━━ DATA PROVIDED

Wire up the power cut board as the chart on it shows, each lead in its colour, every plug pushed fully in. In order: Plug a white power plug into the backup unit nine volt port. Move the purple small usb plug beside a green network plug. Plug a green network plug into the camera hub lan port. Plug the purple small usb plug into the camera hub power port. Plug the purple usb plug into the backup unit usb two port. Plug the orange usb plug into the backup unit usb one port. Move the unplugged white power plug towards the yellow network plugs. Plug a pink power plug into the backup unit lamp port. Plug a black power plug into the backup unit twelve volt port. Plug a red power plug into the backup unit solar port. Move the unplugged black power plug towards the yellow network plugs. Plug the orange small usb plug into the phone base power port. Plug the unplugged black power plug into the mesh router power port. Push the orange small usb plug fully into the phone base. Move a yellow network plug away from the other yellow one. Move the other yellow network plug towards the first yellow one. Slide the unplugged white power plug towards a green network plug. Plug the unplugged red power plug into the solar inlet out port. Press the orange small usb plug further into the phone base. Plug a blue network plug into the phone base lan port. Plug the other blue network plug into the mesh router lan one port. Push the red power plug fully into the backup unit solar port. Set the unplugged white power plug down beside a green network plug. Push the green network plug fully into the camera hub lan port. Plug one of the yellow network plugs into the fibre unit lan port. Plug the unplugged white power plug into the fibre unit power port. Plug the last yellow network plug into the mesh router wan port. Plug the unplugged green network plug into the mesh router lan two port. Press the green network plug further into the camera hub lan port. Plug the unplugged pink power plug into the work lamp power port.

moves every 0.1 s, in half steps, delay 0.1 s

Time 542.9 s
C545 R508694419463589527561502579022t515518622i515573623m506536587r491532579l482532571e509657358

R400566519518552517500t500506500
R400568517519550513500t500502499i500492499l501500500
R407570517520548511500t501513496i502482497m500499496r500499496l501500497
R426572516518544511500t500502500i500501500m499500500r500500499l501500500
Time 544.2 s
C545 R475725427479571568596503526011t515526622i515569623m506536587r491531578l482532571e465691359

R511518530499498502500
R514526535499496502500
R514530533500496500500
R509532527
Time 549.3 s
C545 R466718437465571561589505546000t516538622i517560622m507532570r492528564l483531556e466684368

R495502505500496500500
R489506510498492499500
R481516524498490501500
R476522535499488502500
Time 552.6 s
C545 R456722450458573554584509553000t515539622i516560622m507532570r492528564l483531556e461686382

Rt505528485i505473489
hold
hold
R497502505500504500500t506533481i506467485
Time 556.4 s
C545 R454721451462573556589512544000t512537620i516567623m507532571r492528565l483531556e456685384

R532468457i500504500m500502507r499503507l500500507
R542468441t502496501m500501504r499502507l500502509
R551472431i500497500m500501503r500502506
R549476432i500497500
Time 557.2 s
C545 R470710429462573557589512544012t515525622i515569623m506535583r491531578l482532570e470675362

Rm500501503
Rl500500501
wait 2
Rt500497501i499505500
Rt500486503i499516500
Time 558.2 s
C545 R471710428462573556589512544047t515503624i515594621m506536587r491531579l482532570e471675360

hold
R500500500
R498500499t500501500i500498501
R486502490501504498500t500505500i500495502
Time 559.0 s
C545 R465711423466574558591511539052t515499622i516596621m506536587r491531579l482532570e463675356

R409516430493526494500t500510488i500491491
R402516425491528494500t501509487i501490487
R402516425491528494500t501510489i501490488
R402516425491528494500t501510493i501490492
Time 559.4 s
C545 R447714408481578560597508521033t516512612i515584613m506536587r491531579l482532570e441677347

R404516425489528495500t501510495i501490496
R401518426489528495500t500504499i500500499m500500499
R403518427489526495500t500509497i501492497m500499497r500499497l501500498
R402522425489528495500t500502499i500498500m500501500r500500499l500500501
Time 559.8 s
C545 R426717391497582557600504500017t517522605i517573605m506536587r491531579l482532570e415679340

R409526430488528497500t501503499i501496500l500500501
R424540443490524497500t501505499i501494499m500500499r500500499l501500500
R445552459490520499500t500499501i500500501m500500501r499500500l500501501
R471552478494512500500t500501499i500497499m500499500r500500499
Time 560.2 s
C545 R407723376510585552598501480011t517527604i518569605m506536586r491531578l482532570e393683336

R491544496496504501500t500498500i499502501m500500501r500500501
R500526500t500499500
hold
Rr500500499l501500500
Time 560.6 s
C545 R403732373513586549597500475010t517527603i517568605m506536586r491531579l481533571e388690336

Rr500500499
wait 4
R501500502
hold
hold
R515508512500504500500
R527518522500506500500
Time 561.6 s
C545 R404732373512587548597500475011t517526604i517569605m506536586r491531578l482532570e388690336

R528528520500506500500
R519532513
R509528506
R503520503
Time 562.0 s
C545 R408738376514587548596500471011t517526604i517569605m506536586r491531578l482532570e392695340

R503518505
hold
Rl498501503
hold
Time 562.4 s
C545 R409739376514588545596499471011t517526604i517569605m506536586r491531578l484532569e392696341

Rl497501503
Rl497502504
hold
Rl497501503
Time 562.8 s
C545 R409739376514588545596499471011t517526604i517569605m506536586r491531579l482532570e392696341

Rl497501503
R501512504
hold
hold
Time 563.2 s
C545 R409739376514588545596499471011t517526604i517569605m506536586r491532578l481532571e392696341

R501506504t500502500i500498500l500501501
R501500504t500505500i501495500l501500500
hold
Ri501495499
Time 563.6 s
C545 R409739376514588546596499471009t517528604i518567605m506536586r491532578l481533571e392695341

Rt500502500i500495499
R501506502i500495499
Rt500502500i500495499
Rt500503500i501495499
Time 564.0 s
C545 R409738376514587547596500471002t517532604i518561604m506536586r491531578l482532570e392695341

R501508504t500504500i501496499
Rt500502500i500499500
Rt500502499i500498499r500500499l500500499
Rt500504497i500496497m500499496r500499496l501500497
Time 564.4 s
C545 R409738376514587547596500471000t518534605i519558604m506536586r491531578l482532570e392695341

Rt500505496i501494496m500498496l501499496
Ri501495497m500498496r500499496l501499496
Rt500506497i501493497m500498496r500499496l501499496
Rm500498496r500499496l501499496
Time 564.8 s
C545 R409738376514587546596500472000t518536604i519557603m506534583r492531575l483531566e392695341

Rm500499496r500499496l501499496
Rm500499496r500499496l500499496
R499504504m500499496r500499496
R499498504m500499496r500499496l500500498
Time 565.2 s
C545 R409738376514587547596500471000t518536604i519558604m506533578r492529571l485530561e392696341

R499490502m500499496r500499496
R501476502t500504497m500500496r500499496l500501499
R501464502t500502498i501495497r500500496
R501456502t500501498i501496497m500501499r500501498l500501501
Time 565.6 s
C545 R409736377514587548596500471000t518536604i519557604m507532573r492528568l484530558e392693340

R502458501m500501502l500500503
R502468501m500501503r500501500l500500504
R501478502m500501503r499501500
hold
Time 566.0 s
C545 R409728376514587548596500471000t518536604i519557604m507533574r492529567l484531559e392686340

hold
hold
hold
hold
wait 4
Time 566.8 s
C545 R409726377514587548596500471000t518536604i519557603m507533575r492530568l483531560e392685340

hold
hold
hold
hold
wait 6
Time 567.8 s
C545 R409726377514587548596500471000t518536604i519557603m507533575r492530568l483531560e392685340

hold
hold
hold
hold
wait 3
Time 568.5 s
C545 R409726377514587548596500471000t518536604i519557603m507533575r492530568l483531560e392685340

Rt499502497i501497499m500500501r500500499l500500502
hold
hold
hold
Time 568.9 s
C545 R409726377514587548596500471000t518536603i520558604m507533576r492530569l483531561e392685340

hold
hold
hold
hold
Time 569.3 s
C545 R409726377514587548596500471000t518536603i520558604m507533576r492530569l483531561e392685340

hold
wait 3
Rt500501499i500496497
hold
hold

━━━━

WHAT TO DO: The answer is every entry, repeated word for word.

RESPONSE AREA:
Wire up the power cut board as the chart on it shows, each lead in its colour, every plug pushed fully in. In order: Plug a white power plug into the backup unit nine volt port. Move the purple small usb plug beside a green network plug. Plug a green network plug into the camera hub lan port. Plug the purple small usb plug into the camera hub power port. Plug the purple usb plug into the backup unit usb two port. Plug the orange usb plug into the backup unit usb one port. Move the unplugged white power plug towards the yellow network plugs. Plug a pink power plug into the backup unit lamp port. Plug a black power plug into the backup unit twelve volt port. Plug a red power plug into the backup unit solar port. Move the unplugged black power plug towards the yellow network plugs. Plug the orange small usb plug into the phone base power port. Plug the unplugged black power plug into the mesh router power port. Push the orange small usb plug fully into the phone base. Move a yellow network plug away from the other yellow one. Move the other yellow network plug towards the first yellow one. Slide the unplugged white power plug towards a green network plug. Plug the unplugged red power plug into the solar inlet out port. Press the orange small usb plug further into the phone base. Plug a blue network plug into the phone base lan port. Plug the other blue network plug into the mesh router lan one port. Push the red power plug fully into the backup unit solar port. Set the unplugged white power plug down beside a green network plug. Push the green network plug fully into the camera hub lan port. Plug one of the yellow network plugs into the fibre unit lan port. Plug the unplugged white power plug into the fibre unit power port. Plug the last yellow network plug into the mesh router wan port. Plug the unplugged green network plug into the mesh router lan two port. Press the green network plug further into the camera hub lan port. Plug the unplugged pink power plug into the work lamp power port.

moves every 0.1 s, in half steps, delay 0.1 s

Time 542.9 s
C545 R508694419463589527561502579022t515518622i515573623m506536587r491532579l482532571e509657358

R400566519518552517500t500506500
R400568517519550513500t500502499i500492499l501500500
R407570517520548511500t501513496i502482497m500499496r500499496l501500497
R426572516518544511500t500502500i500501500m499500500r500500499l501500500
Time 544.2 s
C545 R475725427479571568596503526011t515526622i515569623m506536587r491531578l482532571e465691359

R511518530499498502500
R514526535499496502500
R514530533500496500500
R509532527
Time 549.3 s
C545 R466718437465571561589505546000t516538622i517560622m507532570r492528564l483531556e466684368

R495502505500496500500
R489506510498492499500
R481516524498490501500
R476522535499488502500
Time 552.6 s
C545 R456722450458573554584509553000t515539622i516560622m507532570r492528564l483531556e461686382

Rt505528485i505473489
hold
hold
R497502505500504500500t506533481i506467485
Time 556.4 s
C545 R454721451462573556589512544000t512537620i516567623m507532571r492528565l483531556e456685384

R532468457i500504500m500502507r499503507l500500507
R542468441t502496501m500501504r499502507l500502509
R551472431i500497500m500501503r500502506
R549476432i500497500
Time 557.2 s
C545 R470710429462573557589512544012t515525622i515569623m506535583r491531578l482532570e470675362

Rm500501503
Rl500500501
wait 2
Rt500497501i499505500
Rt500486503i499516500
Time 558.2 s
C545 R471710428462573556589512544047t515503624i515594621m506536587r491531579l482532570e471675360

hold
R500500500
R498500499t500501500i500498501
R486502490501504498500t500505500i500495502
Time 559.0 s
C545 R465711423466574558591511539052t515499622i516596621m506536587r491531579l482532570e463675356

R409516430493526494500t500510488i500491491
R402516425491528494500t501509487i501490487
R402516425491528494500t501510489i501490488
R402516425491528494500t501510493i501490492
Time 559.4 s
C545 R447714408481578560597508521033t516512612i515584613m506536587r491531579l482532570e441677347

R404516425489528495500t501510495i501490496
R401518426489528495500t500504499i500500499m500500499
R403518427489526495500t500509497i501492497m500499497r500499497l501500498
R402522425489528495500t500502499i500498500m500501500r500500499l500500501
Time 559.8 s
C545 R426717391497582557600504500017t517522605i517573605m506536587r491531579l482532570e415679340

R409526430488528497500t501503499i501496500l500500501
R424540443490524497500t501505499i501494499m500500499r500500499l501500500
R445552459490520499500t500499501i500500501m500500501r499500500l500501501
R471552478494512500500t500501499i500497499m500499500r500500499
Time 560.2 s
C545 R407723376510585552598501480011t517527604i518569605m506536586r491531578l482532570e393683336

R491544496496504501500t500498500i499502501m500500501r500500501
R500526500t500499500
hold
Rr500500499l501500500
Time 560.6 s
C545 R403732373513586549597500475010t517527603i517568605m506536586r491531579l481533571e388690336

Rr500500499
wait 4
R501500502
hold
hold
R515508512500504500500
R527518522500506500500
Time 561.6 s
C545 R404732373512587548597500475011t517526604i517569605m506536586r491531578l482532570e388690336

R528528520500506500500
R519532513
R509528506
R503520503
Time 562.0 s
C545 R408738376514587548596500471011t517526604i517569605m506536586r491531578l482532570e392695340

R503518505
hold
Rl498501503
hold
Time 562.4 s
C545 R409739376514588545596499471011t517526604i517569605m506536586r491531578l484532569e392696341

Rl497501503
Rl497502504
hold
Rl497501503
Time 562.8 s
C545 R409739376514588545596499471011t517526604i517569605m506536586r491531579l482532570e392696341

Rl497501503
R501512504
hold
hold
Time 563.2 s
C545 R409739376514588545596499471011t517526604i517569605m506536586r491532578l481532571e392696341

R501506504t500502500i500498500l500501501
R501500504t500505500i501495500l501500500
hold
Ri501495499
Time 563.6 s
C545 R409739376514588546596499471009t517528604i518567605m506536586r491532578l481533571e392695341

Rt500502500i500495499
R501506502i500495499
Rt500502500i500495499
Rt500503500i501495499
Time 564.0 s
C545 R409738376514587547596500471002t517532604i518561604m506536586r491531578l482532570e392695341

R501508504t500504500i501496499
Rt500502500i500499500
Rt500502499i500498499r500500499l500500499
Rt500504497i500496497m500499496r500499496l501500497
Time 564.4 s
C545 R409738376514587547596500471000t518534605i519558604m506536586r491531578l482532570e392695341

Rt500505496i501494496m500498496l501499496
Ri501495497m500498496r500499496l501499496
Rt500506497i501493497m500498496r500499496l501499496
Rm500498496r500499496l501499496
Time 564.8 s
C545 R409738376514587546596500472000t518536604i519557603m506534583r492531575l483531566e392695341

Rm500499496r500499496l501499496
Rm500499496r500499496l500499496
R499504504m500499496r500499496
R499498504m500499496r500499496l500500498
Time 565.2 s
C545 R409738376514587547596500471000t518536604i519558604m506533578r492529571l485530561e392696341

R499490502m500499496r500499496
R501476502t500504497m500500496r500499496l500501499
R501464502t500502498i501495497r500500496
R501456502t500501498i501496497m500501499r500501498l500501501
Time 565.6 s
C545 R409736377514587548596500471000t518536604i519557604m507532573r492528568l484530558e392693340

R502458501m500501502l500500503
R502468501m500501503r500501500l500500504
R501478502m500501503r499501500
hold
Time 566.0 s
C545 R409728376514587548596500471000t518536604i519557604m507533574r492529567l484531559e392686340

hold
hold
hold
hold
wait 4
Time 566.8 s
C545 R409726377514587548596500471000t518536604i519557603m507533575r492530568l483531560e392685340

hold
hold
hold
hold
wait 6
Time 567.8 s
C545 R409726377514587548596500471000t518536604i519557603m507533575r492530568l483531560e392685340

hold
hold
hold
hold
wait 3
Time 568.5 s
C545 R409726377514587548596500471000t518536604i519557603m507533575r492530568l483531560e392685340

Rt499502497i501497499m500500501r500500499l500500502
hold
hold
hold
Time 568.9 s
C545 R409726377514587548596500471000t518536603i520558604m507533576r492530569l483531561e392685340

hold
hold
hold
hold
Time 569.3 s
C545 R409726377514587548596500471000t518536603i520558604m507533576r492530569l483531561e392685340

hold
wait 3
Rt500501499i500496497
hold
hold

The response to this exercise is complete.